Octobre 2020 : l’arrivée des premières couleurs d’automne et une folle envie de m’échapper, l’espace d’une journée, dans les contrées sauvages du sud-Vercors. Avec, en tête, un objectif bien précis : tenter d’observer, et pourquoi pas photographier, l’un des plus grands oiseaux d’Europe, j’ai nommé le Gypaète Barbu !
Persécuté par l’homme jusqu’à la quasi extinction, le Gypaète et ses presque 3 mètres d’envergure a beau être protégé par la Convention de Berne de 1979, il est toujours considéré comme « en danger » en France par l’Union Internationale pour la Conservation de la Nature (UICN), malgré les nombreux efforts des écologistes pour reconstituer ses populations ces dernières décennies. Avec quelques dizaines d’individus seulement en France, croiser son chemin est donc, pour tout naturaliste, un Graal absolu !
J’ai quant à moi la chance d’habiter un département, la Drôme, où de jeunes gypaètes sont régulièrement réintroduits dans les montagnes : le lieu précis de relâcher est heureusement tenu secret, mais le fait de savoir que de tels oiseaux sont susceptibles de survoler sans prévenir le massif du Vercors, donne un formidable motif pour sortir randonner les yeux rivés vers le ciel !
Le régime alimentaire du gypaète barbu est très particulier, puisqu’il se nourrit presque exclusivement d’os ! Il intervient après les autres vautours (fauve, moine, percnoptère), en fin de cycle de nettoyage des cadavres d’animaux, pour les faire totalement disparaître. L’ensemble des vautours, charognards et nécrophages, jouent ainsi un rôle sanitaire hyper important dans la nature, évitant les épidémies, et heureusement beaucoup d’éleveurs l’ont aujourd’hui bien compris.
Ce 11 octobre 2020, la météo est juste parfaite : température clémente, absence de vent, et ciel bleu ponctué de quelques beaux amas nuageux, Je m’élance sur un chemin de randonnée qui, d’ici une bonne heure et demie, devrait m’amener sur les Hauts Plateaux du Vercors et des panoramas à couper le souffle.
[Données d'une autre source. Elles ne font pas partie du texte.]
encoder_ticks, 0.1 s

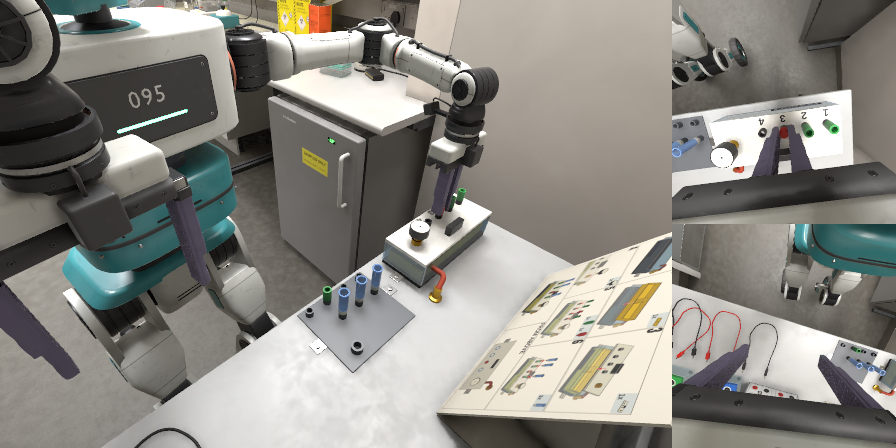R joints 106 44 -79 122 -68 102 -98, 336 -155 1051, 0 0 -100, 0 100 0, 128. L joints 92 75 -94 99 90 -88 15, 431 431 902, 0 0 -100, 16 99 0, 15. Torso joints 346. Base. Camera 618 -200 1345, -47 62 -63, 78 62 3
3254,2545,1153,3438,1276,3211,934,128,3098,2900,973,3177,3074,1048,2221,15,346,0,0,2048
Je suis totalement seul, même si je devine quelques chiens de chasse aboyer dans les fourrés en contrebas. L’ascension, entre prairies et forêts, est une formidable explosion de couleurs !
Après une bonne suée, j’arrive en haut où les nuages se sont densifiés, mais je suis déjà récompensé par un grandiose spectacle automnal. Voir planer un gypaète barbu aujourd’hui serait un bonus, rien que d’être venu pour cette vue suffirait à ma satisfaction ! D’ailleurs, pour l’anecdote, la photo ci-dessous a été publiée dans un livre du naturaliste Marc Giraud, Paysages de France en bord de chemin, édité chez Delachaux.
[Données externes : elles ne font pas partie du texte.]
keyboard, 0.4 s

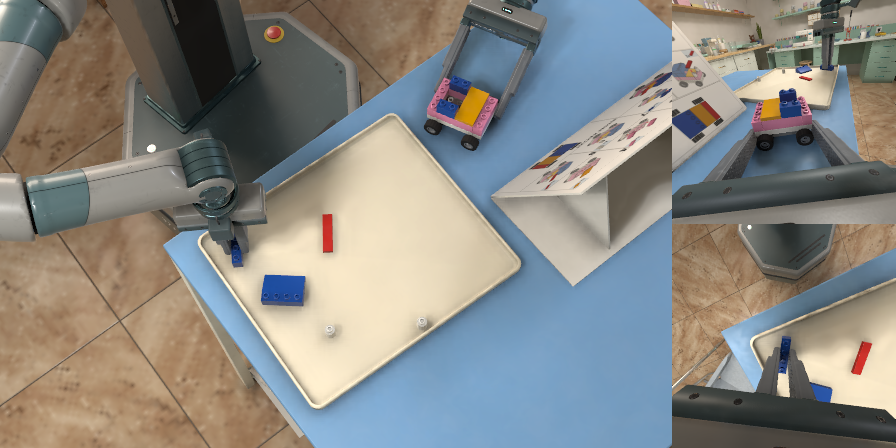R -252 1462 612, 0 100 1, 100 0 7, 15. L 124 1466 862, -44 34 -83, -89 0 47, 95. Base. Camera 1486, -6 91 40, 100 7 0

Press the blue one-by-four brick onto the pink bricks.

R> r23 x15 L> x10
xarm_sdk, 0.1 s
Il n’est que midi, j’ai donc largement le temps d’aller explorer un peu les alpages des hauts plateaux, et chercher un endroit pour déjeuner tout en prospectant le gypa. Je ne mets pas longtemps à trouver un superbe spot, en bord de falaise,
Très vite, je remarque un grand oiseau, posé sur un rocher. Un vautour fauve ! Il a une grosse bague d’identification sur l’aile. Indifférent à ma présence, il me tiendra compagnie pendant tout le pique-nique.
Je suis le seul humain présent ici, et je suis complètement béat devant autant de beauté sauvage. Devant moi, au-delà du vautour en repos, se tiennent d’immenses falaises de calcaire et un couvert forestier à perte de vue.
Je suis perdu dans mes pensées contemplatives lorsque surgit de je ne sais où l’oiseau que je suis précisément venu chercher : le gypaète barbu !! Je tombe le sandwich et attrape l’appareil photo pour déclencher. J’ai pu suivre son vol pendant presque une minute : plusieurs heures d’efforts pour une toute petite minute d’extase !
C’est un jeune, identifiable par son cou noir, sa courte « barbe », et sa paupière moins rouge, notamment J’ai quelques belles photos, mais je m’en veux de ne pas avoir davantage profité de ce spectacle si rare de mes simples yeux, ou avec des jumelles.
C’est souvent un dilemme pour le photographe animalier : faut-il ramener à tout prix une photo ? A aucun moment le désir du trophée photographique ne devrait primer sur la beauté de l’émotion du moment, et du respect du sujet photographié. C’est en tout cas l’éthique que j’essaie d’appliquer à moi-même. Une photo fera toujours moins de dégâts qu’une balle de chasse, mais un dérangement en période de fragilité pour telle ou telle espèce peut avoir des conséquences indirectes terribles !
Ici en tout cas, aucun risque de dérangement : aucune nidification en cours, et les vautours ne sont pas du tout farouches : ma présence leur importe peu.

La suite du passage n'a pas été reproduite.